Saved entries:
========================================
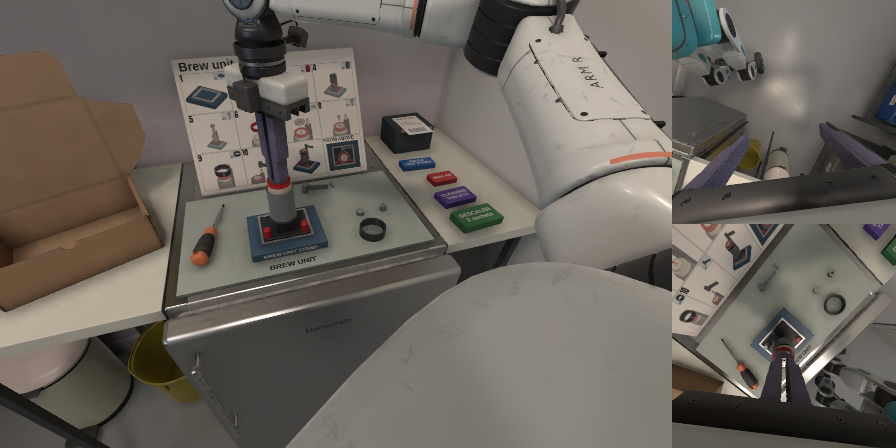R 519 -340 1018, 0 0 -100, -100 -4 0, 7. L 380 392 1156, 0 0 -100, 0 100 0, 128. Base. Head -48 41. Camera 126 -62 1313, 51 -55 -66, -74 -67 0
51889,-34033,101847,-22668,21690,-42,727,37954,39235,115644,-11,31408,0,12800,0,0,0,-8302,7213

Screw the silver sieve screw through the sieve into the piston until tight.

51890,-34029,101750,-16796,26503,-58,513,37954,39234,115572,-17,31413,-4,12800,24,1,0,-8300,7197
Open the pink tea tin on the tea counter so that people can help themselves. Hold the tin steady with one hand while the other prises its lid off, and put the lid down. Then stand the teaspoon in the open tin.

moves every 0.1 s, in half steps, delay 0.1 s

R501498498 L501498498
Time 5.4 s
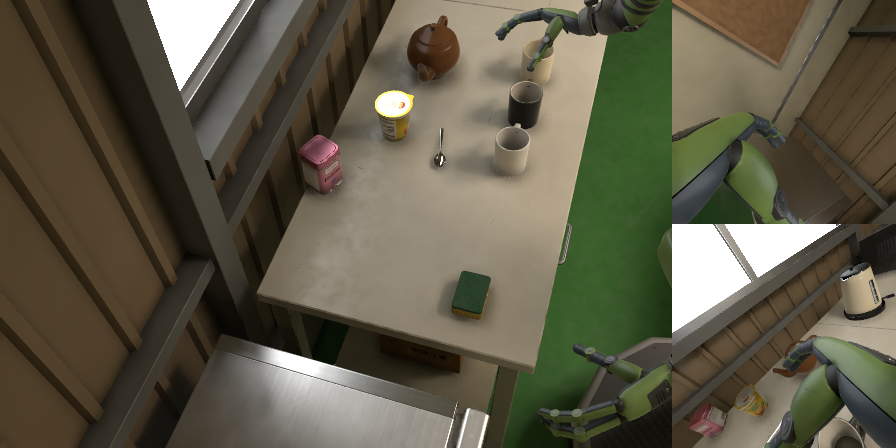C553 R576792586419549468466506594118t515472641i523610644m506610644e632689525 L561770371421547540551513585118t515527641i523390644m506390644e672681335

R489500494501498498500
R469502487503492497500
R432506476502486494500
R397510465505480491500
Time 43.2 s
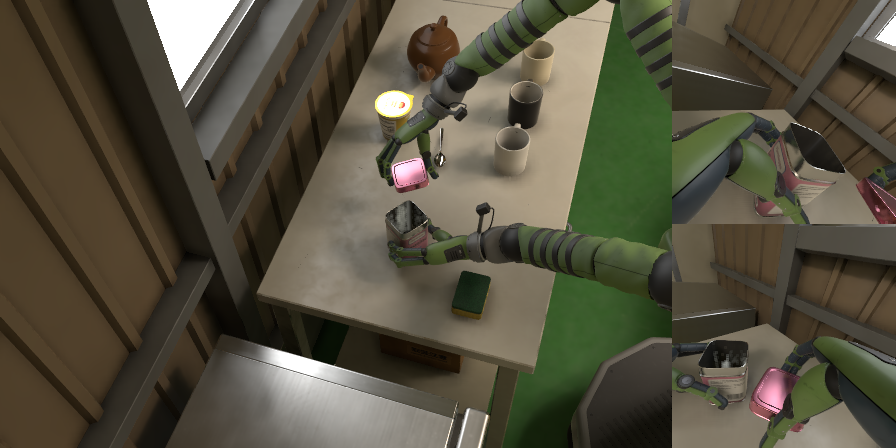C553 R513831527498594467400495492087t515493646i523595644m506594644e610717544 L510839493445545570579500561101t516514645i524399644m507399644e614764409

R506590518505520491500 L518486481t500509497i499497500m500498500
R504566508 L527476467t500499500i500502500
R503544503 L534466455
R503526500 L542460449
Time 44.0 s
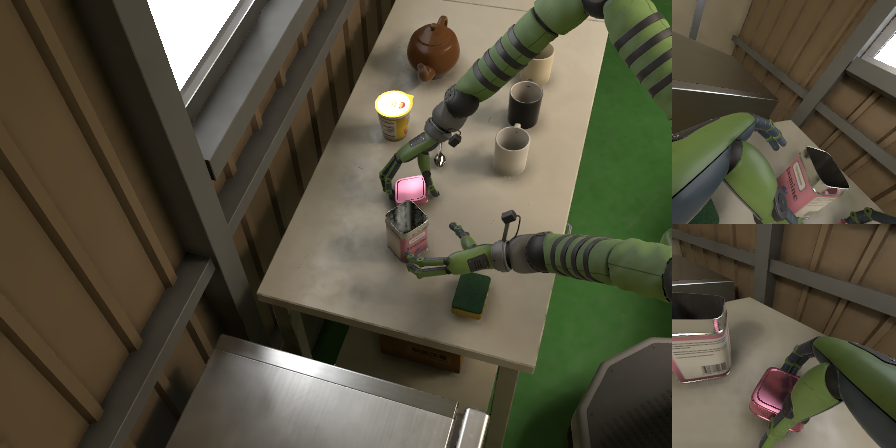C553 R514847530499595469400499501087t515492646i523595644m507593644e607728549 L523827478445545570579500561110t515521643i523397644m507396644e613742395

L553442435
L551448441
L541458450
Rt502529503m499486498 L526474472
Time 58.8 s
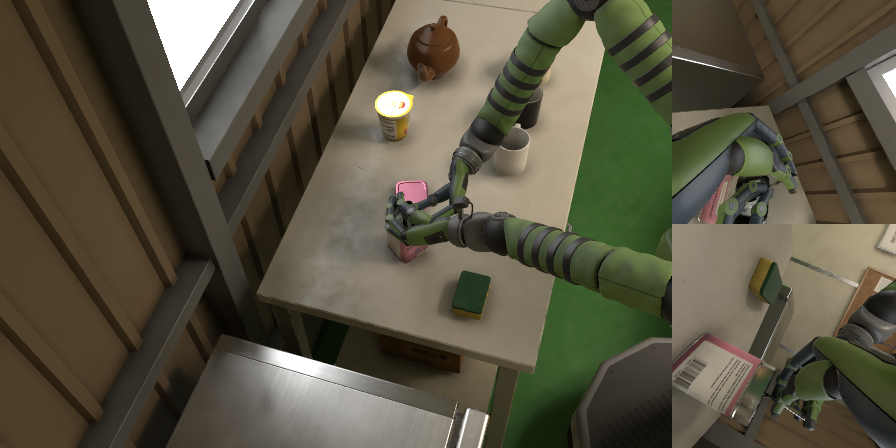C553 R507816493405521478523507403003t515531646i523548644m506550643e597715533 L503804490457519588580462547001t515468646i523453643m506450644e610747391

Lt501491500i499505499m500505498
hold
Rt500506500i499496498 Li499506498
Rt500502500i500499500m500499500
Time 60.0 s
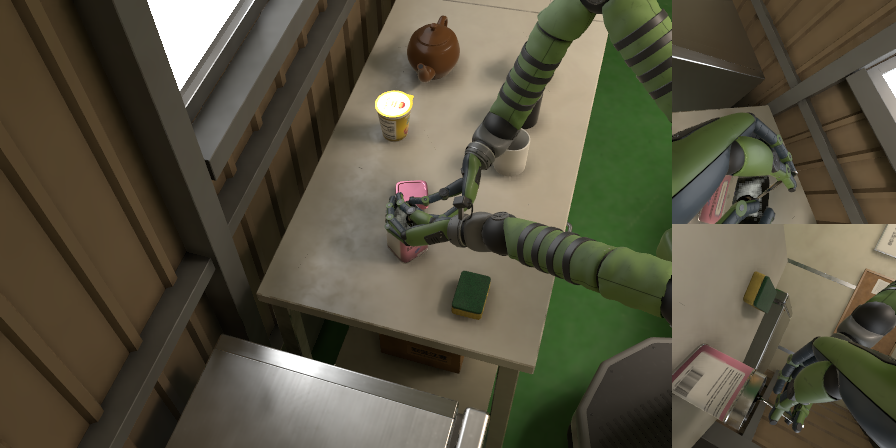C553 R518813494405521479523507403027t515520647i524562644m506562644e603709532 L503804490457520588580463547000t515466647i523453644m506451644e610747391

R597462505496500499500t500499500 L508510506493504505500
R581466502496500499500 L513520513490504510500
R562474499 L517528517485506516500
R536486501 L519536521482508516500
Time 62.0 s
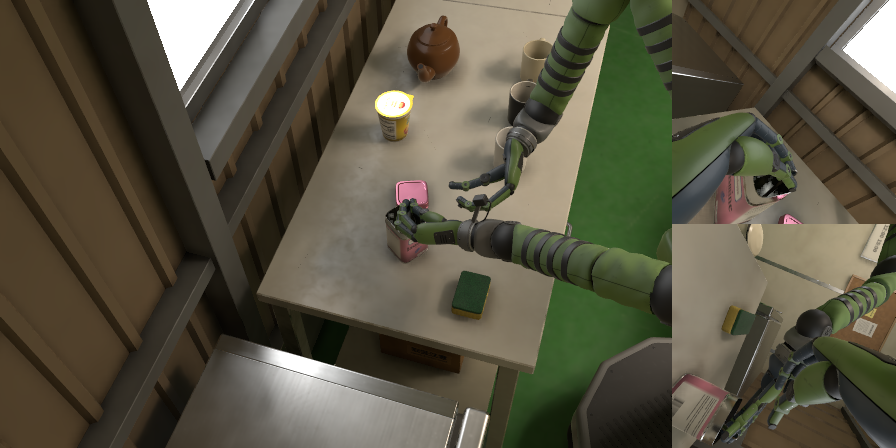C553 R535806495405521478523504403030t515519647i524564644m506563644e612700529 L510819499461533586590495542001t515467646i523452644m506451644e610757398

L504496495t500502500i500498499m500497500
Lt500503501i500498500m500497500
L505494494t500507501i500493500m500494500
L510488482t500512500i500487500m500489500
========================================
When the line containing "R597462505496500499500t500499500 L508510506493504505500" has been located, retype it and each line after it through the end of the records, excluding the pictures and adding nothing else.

R597462505496500499500t500499500 L508510506493504505500
R581466502496500499500 L513520513490504510500
R562474499 L517528517485506516500
R536486501 L519536521482508516500
Time 62.0 s
C553 R535806495405521478523504403030t515519647i524564644m506563644e612700529 L510819499461533586590495542001t515467646i523452644m506451644e610757398

L504496495t500502500i500498499m500497500
Lt500503501i500498500m500497500
L505494494t500507501i500493500m500494500
L510488482t500512500i500487500m500489500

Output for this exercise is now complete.